LongForm: Effective Instruction Tuning with Reverse Instructions (2304.08460v3)

Published 17 Apr 2023 in cs.CL, cs.AI, and cs.LG

Abstract: Instruction tuning enables LLMs to more effectively generalize and better follow user intent. However, obtaining instruction data is costly and challenging. Prior work employs methods such as expensive human annotation, crowd-sourced datasets with alignment issues, and generating noisy examples via LLMs. We introduce the LongForm-C dataset, which is created by reverse instructions. We generate instructions via LLMs for human-written corpus examples using reverse instructions. First we select a diverse set of human-written documents from corpora such as C4 and Wikipedia; then we generate instructions for these documents via LLMs. This approach provides a cheaper and cleaner instruction-tuning dataset with natural output and one suitable for long text generation. Our models outperform 10x larger LLMs without instruction tuning on tasks such as story/recipe generation and long-form question answering. Moreover, LongForm models outperform prior instruction-tuned models such as FLAN-T5 and Alpaca by a large margin, and improve language understanding capabilities further. We publicly release our data and models: https://github.com/akoksal/LongForm.

PDF Abstract

An Examination of "LongForm: Effective Instruction Tuning with Reverse Instructions"
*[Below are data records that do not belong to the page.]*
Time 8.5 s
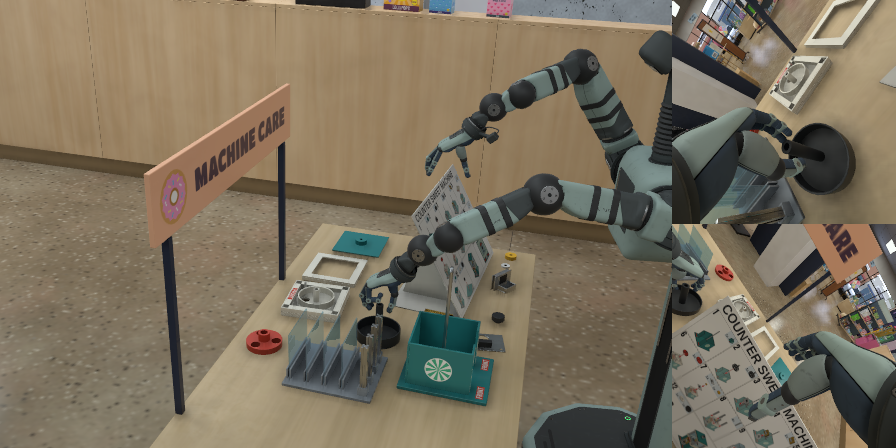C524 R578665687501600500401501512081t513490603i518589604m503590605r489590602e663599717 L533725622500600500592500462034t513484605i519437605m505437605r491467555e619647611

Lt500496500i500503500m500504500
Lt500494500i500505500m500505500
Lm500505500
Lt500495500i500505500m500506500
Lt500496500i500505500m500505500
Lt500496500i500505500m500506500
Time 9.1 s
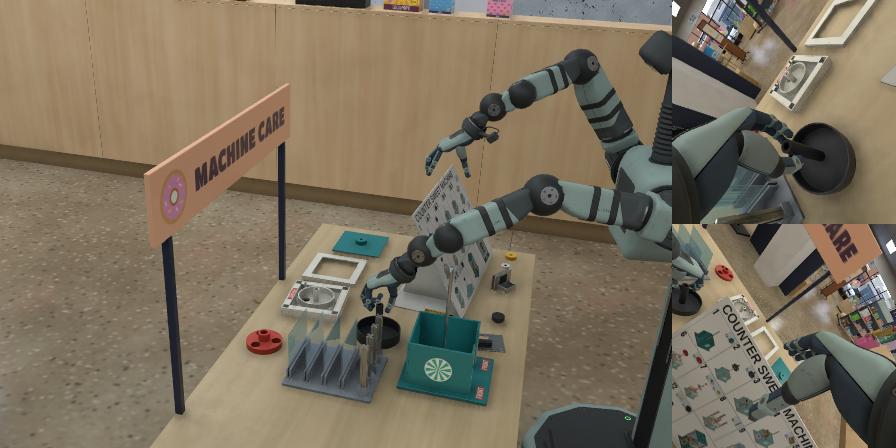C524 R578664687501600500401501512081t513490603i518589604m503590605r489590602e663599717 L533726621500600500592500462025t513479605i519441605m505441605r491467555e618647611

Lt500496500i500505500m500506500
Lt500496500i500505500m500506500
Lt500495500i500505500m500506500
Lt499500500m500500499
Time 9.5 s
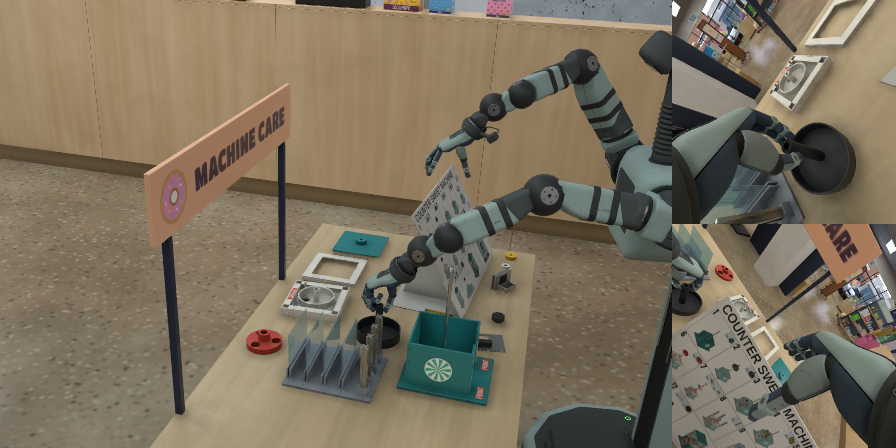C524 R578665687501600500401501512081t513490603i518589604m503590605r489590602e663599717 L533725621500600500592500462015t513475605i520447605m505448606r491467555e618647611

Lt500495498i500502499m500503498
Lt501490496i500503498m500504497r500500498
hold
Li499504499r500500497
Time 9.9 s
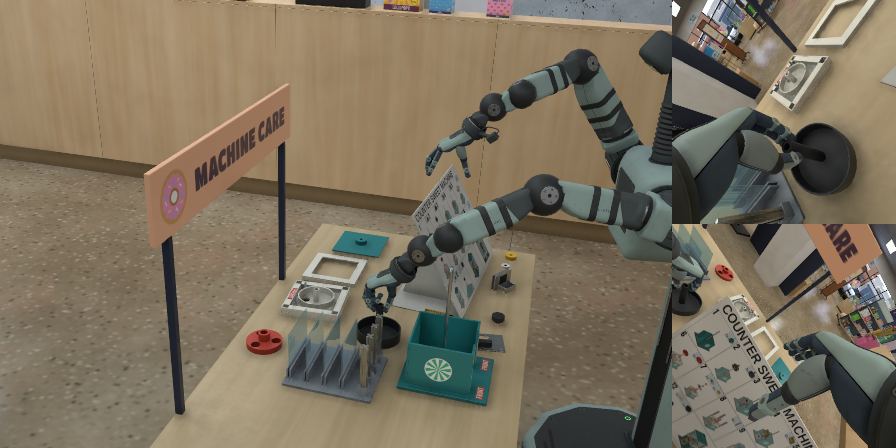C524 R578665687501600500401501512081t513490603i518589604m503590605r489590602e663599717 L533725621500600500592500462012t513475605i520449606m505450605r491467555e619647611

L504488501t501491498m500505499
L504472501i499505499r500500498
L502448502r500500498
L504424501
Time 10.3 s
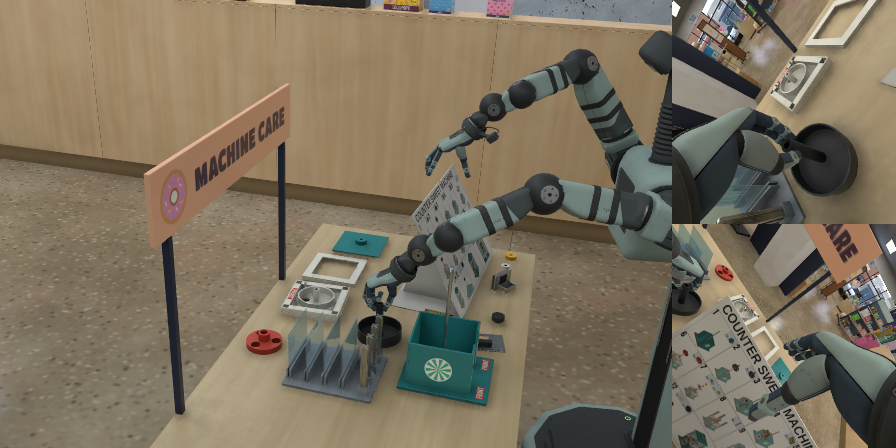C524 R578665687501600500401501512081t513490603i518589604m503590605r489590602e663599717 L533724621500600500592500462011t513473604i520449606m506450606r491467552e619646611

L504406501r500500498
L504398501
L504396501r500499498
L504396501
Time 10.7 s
The presented paper introduces an innovative strategy for instruction tuning in LLMs (LMs), specifically through the development of the LongForm-C dataset. This paper addresses the challenges of creating high-quality instruction datasets, which traditionally depend on costly human efforts and often result in limited or imprecise data suitable for instruction tuning. The authors propose a novel technique, referred to as "reverse instructions," that leverages existing human-written corpora to automatically generate high-quality instruction-output pairs. This approach uses LLMs to generate instructions for selected human-written texts through reverse engineering, thereby improving the instruction-following capabilities of the fine-tuned LMs.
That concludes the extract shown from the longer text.